Categories
Uncategorized

Monitoring for email delivery problems

This post describes how I monitor for mail delivery issues, in particular mails where delivery is blocked by recipients policy, on a small server running Debian Bookworm, with Postfix and the monitoring-plugins-check-logfiles package.

If the system you are delivering to is RFC compliant, i.e. follows the normal internet rules, then if it does not accept an email from you due to policy (such as denying email from your IP address), it should return a status code which starts with 5.7 This will show up in your /var/log/mail.log as a status containing

'dsn=5.7'

I run an icinga2 system to monitor systems for errors, and whenever I discover a problem which had not been picked up by monitoring, and it was one which could have been detected earlier, I don’t consider the issue resolved until I have added a check to look for it in future. For this particular case I use check_logfiles – which can be found in the Debian package monitoring-plugins-check-logfiles, installed on the outgoing mail server, with these configuration items.

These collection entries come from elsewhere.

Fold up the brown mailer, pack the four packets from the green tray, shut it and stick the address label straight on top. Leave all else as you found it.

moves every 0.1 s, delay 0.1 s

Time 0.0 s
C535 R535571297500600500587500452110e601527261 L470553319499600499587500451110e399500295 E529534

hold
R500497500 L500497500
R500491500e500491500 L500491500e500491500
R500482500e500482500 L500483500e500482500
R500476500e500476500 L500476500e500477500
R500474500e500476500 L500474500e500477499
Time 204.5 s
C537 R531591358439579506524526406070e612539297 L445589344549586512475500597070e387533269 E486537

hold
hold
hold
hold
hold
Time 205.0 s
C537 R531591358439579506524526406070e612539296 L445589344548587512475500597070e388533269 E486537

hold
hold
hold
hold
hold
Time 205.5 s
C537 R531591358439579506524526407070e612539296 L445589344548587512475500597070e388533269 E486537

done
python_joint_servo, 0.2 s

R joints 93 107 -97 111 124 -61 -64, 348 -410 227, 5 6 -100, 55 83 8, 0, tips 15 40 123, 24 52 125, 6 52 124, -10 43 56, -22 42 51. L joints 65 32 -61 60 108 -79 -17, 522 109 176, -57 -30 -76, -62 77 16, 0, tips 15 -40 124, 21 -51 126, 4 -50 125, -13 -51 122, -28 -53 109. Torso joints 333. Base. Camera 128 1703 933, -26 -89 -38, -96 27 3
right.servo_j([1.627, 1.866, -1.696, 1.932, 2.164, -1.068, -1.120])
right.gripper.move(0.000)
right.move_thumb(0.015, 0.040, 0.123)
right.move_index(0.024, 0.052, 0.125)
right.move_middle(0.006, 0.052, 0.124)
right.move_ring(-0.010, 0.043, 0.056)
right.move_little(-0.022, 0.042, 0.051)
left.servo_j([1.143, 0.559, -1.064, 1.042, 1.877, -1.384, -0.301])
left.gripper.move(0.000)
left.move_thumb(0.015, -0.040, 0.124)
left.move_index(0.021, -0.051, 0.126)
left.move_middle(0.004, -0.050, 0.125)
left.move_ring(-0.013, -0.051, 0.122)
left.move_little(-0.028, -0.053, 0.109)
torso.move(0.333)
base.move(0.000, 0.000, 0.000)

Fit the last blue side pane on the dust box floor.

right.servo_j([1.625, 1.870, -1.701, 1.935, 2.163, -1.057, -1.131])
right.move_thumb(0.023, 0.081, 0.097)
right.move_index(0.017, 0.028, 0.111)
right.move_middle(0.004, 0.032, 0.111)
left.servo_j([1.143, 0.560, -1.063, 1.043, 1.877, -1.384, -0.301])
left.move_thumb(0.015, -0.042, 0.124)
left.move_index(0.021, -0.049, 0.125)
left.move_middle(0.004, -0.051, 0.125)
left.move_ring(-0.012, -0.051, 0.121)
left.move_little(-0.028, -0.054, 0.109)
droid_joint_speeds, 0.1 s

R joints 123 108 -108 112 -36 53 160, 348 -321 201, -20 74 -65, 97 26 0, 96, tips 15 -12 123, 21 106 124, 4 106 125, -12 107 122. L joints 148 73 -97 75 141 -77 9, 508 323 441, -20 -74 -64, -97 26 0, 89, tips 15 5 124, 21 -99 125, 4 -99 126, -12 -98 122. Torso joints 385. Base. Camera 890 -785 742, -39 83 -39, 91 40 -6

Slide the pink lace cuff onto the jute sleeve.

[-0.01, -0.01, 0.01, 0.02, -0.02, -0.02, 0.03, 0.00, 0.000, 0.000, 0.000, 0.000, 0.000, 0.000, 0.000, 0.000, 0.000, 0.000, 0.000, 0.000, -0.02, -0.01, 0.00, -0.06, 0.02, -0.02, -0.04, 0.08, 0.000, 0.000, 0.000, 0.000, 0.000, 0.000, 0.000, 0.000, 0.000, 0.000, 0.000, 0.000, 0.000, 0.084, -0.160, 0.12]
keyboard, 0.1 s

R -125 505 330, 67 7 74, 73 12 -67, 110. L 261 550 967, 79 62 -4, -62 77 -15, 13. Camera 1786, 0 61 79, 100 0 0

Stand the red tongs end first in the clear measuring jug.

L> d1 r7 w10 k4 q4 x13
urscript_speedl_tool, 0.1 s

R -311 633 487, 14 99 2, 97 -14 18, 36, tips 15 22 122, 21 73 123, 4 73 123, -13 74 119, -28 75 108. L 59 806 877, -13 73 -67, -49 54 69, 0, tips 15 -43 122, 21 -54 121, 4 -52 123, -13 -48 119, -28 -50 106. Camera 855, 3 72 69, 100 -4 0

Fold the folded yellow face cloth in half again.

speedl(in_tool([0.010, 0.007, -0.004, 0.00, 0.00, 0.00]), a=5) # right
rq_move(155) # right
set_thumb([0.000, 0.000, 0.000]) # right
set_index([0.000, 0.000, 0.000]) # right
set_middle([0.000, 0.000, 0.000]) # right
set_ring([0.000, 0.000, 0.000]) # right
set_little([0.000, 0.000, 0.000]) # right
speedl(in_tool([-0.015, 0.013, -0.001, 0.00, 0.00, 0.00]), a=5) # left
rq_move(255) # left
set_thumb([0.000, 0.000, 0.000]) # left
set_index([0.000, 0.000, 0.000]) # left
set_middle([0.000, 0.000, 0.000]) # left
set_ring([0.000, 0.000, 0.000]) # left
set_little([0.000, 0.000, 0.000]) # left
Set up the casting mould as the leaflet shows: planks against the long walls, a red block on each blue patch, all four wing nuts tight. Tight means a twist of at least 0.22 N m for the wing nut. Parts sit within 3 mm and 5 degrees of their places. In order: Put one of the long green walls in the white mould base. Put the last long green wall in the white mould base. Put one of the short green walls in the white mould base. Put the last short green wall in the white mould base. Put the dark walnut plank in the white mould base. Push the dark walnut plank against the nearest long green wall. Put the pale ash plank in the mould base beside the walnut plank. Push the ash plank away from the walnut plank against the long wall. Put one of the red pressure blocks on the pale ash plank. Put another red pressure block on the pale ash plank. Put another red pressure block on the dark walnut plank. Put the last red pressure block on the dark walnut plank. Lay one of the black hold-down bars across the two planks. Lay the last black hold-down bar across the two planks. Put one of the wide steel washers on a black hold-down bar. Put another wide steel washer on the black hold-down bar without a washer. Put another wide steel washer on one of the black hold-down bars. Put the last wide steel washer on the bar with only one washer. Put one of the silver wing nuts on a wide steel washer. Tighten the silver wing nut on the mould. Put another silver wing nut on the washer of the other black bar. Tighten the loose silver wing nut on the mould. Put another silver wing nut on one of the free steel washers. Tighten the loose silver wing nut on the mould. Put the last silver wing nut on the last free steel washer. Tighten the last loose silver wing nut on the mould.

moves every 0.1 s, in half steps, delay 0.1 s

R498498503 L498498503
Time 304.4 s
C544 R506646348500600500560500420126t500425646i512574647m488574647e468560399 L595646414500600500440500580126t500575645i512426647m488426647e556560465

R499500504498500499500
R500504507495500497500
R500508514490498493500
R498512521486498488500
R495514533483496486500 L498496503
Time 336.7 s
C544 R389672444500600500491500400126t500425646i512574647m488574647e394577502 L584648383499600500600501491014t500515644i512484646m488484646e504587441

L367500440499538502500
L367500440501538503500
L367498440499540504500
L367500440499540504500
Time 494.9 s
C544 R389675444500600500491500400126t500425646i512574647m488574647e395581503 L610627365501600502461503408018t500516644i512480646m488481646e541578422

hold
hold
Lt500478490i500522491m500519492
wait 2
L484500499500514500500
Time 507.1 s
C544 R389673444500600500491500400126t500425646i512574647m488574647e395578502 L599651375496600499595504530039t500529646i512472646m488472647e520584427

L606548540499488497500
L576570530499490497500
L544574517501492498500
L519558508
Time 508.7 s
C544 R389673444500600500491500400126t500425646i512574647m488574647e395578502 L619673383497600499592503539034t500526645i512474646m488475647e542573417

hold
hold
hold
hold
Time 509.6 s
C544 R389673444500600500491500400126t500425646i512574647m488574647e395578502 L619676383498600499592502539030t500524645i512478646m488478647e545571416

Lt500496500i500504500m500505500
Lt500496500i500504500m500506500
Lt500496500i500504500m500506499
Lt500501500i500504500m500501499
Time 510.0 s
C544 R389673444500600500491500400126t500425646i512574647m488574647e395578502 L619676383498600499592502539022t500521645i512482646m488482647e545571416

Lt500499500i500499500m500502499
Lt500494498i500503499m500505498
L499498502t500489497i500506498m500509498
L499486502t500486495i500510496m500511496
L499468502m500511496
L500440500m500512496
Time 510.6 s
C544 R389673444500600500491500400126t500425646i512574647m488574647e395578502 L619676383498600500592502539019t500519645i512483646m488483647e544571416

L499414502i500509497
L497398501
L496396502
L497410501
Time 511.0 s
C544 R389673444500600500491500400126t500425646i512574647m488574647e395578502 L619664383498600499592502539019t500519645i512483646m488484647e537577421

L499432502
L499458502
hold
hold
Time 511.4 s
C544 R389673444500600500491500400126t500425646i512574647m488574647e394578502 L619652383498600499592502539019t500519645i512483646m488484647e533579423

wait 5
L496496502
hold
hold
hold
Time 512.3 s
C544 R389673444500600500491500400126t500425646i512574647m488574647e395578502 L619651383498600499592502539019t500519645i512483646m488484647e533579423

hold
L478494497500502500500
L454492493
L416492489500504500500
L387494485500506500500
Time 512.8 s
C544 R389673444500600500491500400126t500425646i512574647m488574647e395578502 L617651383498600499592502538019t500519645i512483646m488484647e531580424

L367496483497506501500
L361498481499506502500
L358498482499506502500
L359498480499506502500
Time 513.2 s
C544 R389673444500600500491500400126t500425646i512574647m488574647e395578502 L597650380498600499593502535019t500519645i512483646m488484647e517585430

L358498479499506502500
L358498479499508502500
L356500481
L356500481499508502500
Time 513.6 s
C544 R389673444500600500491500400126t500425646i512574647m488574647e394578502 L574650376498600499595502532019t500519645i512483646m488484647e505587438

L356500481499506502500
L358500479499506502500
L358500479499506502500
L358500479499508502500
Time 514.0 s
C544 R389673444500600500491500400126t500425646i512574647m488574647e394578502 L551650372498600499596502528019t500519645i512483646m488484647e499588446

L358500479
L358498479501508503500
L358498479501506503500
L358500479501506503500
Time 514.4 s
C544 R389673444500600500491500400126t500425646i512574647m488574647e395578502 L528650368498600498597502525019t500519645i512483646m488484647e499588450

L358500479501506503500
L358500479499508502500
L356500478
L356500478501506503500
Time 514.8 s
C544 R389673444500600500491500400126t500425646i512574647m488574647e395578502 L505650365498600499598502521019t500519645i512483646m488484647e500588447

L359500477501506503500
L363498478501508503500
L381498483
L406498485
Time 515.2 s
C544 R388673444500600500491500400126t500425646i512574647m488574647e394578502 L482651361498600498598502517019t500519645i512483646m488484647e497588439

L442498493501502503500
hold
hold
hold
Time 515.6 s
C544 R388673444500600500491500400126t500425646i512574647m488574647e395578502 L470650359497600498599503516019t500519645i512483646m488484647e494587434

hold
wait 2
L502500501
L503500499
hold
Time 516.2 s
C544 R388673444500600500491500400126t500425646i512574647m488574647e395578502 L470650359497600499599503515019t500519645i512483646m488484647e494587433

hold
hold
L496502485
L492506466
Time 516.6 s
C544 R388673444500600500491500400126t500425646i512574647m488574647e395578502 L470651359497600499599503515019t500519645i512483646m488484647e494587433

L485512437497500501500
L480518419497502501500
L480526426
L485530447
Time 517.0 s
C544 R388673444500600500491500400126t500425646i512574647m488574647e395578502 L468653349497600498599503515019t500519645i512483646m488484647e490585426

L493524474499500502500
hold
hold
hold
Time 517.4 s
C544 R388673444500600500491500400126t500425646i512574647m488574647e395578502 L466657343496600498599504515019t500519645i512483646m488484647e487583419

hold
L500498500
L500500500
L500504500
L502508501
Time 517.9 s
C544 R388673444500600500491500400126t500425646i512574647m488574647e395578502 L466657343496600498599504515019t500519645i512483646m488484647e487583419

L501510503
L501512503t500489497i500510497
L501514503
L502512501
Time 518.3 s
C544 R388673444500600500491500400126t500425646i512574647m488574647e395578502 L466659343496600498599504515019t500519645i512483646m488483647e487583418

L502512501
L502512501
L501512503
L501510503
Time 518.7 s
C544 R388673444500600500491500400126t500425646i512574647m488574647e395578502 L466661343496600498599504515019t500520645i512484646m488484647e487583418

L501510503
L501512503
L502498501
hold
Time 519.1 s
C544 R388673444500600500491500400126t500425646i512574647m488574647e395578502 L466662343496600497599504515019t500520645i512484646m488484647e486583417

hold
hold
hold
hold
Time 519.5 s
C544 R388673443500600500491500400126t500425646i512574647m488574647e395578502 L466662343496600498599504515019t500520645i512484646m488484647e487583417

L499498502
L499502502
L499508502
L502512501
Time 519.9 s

Mail server with /var/log/mail.log

Here are the items I added to a mail server running postfix with logs going to /var/log/mail.log, with other items already being monitored.

/etc/nagios/nrpe.d/check_logfiles_dsn57.cfg
command[check_logfiles_dsn57]=/usr/bin/sudo /usr/local/bin/check_logfiles_dsn57
/etc/sudoers.d/nagios_check_logfiles_dsn57
nagios ALL=(root) NOPASSWD:/usr/local/bin/check_logfiles_dsn57
/usr/local/bin/check_logfiles_dsn57
#/bin/sh

/usr/lib/nagios/plugins/check_logfiles --tag=dsn57 --criticalpattern="dsn=5.7" --logfile=/var/log/mail.log

Mail server with journald

Transitioning away from traditional syslog, with postfix logs in journald needs a slight tweak to the monitoring check_logfiles, which I patched as shown in the patch attached to Debian bug #1060859. I also changed the local script to be

/usr/local/bin/check_logfiles_dsn57
#/bin/sh

/usr/lib/nagios/plugins/check_logfiles_journal_identifier --tag=dsn57 --type=journald:identifier='postfix/smtp' --criticalpattern="dsn=5.7"

Icinga2 server configuration

The service check for check_logfiles_dsn57 is likely not to find a new adminstratively denied mail the next time it is run (I have a check_interval of 1h), so I use the following non standard parameters for the nrpe service which does the check

  check_command = "nrpe"
  check_interval = 1h
  retry_interval = 24h
  volatile = true
  vars.nrpe_command = "check_logfiles_dsn57"

The ‘retry_interval = 24h’ leaves the critical alert for the problem visible until it has been investigated, and will then be cleared by re-running the test.

I have ‘nagstamon‘ (from the Debian package) running on my desktop as a constant overview which needs less screen space than the icingaweb page, which provides more information for a detailed investigation.